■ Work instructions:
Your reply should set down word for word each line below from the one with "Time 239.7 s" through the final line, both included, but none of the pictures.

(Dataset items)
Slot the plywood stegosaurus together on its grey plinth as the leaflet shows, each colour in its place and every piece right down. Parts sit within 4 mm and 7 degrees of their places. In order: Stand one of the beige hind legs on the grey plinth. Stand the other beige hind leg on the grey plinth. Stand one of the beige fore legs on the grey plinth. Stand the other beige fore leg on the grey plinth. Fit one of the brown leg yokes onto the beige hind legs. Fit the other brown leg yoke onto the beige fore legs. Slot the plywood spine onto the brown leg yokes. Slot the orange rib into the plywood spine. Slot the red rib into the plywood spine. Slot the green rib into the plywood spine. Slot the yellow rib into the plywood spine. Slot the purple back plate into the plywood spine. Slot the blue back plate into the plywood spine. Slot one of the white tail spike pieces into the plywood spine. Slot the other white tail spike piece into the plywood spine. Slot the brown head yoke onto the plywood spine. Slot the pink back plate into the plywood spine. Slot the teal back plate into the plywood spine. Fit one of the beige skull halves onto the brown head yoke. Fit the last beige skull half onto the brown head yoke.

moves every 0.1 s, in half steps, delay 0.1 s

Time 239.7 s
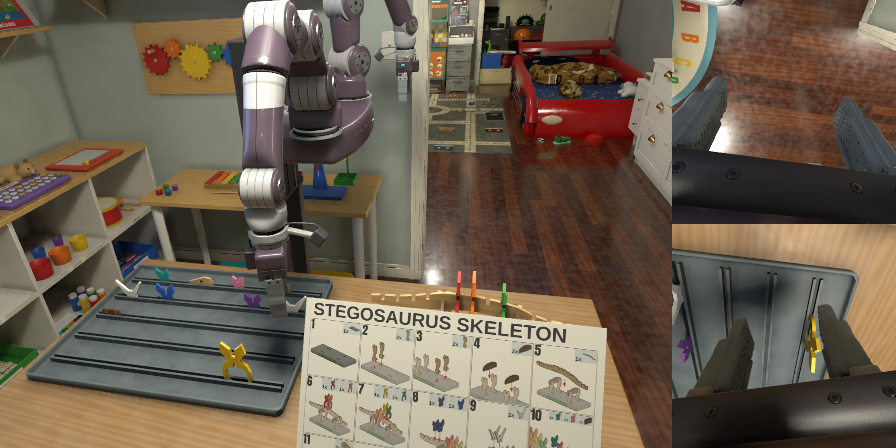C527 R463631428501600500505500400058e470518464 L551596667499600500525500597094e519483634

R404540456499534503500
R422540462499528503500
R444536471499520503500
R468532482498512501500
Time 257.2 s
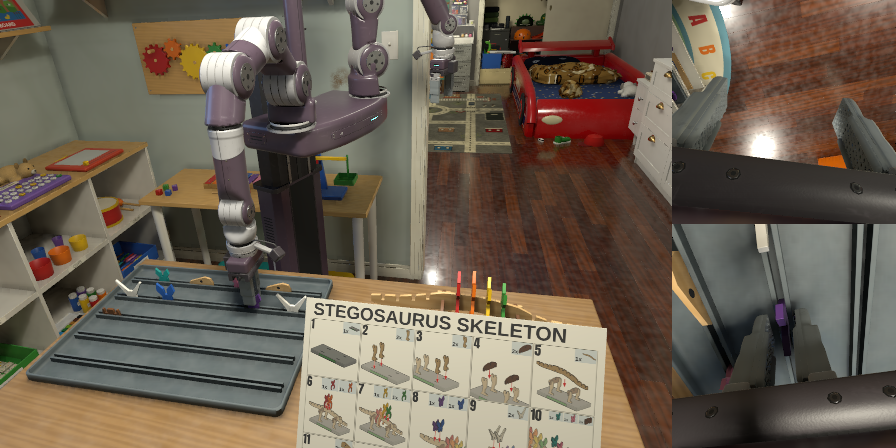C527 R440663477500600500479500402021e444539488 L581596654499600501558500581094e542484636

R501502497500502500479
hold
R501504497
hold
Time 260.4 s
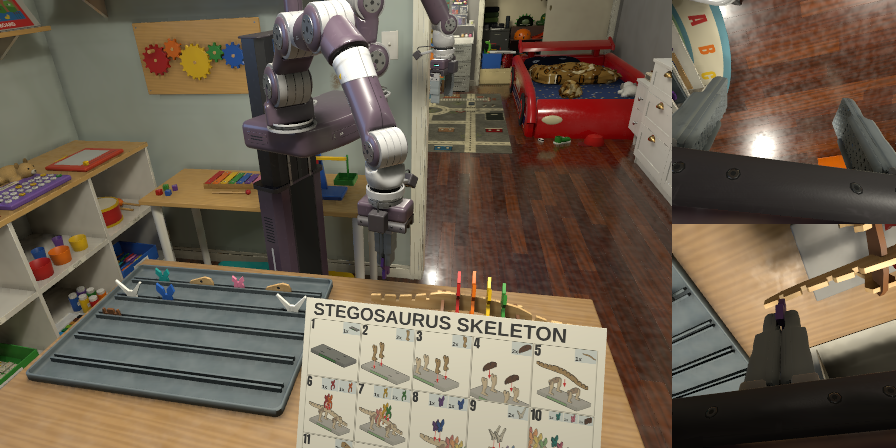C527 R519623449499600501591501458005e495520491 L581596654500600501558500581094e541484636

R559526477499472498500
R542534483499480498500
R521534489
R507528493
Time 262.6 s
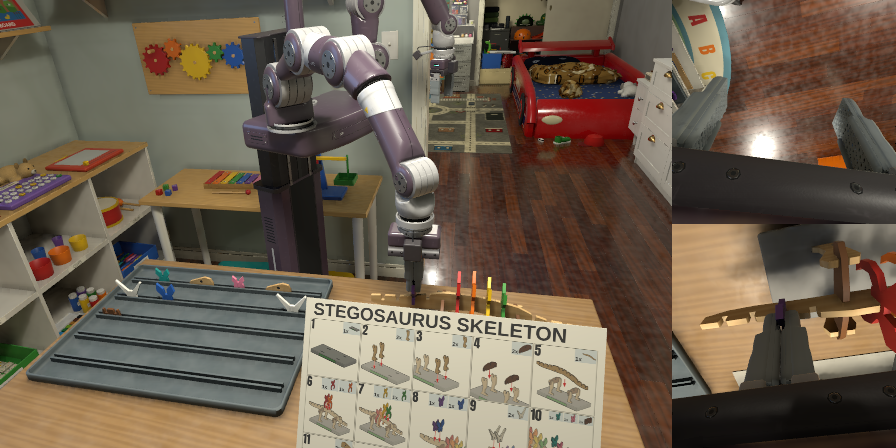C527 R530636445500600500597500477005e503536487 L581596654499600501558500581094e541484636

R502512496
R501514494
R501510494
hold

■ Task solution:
Time 239.7 s
C527 R463631428501600500505500400058e470518464 L551596667499600500525500597094e519483634

R404540456499534503500
R422540462499528503500
R444536471499520503500
R468532482498512501500
Time 257.2 s
C527 R440663477500600500479500402021e444539488 L581596654499600501558500581094e542484636

R501502497500502500479
hold
R501504497
hold
Time 260.4 s
C527 R519623449499600501591501458005e495520491 L581596654500600501558500581094e541484636

R559526477499472498500
R542534483499480498500
R521534489
R507528493
Time 262.6 s
C527 R530636445500600500597500477005e503536487 L581596654499600501558500581094e541484636

R502512496
R501514494
R501510494
hold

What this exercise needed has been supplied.